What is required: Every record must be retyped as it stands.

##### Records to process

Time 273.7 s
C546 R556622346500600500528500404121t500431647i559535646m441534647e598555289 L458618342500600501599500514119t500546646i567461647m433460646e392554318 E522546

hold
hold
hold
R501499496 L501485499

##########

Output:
Time 273.7 s
C546 R556622346500600500528500404121t500431647i559535646m441534647e598555289 L458618342500600501599500514119t500546646i567461647m433460646e392554318 E522546

hold
hold
hold
R501499496 L501485499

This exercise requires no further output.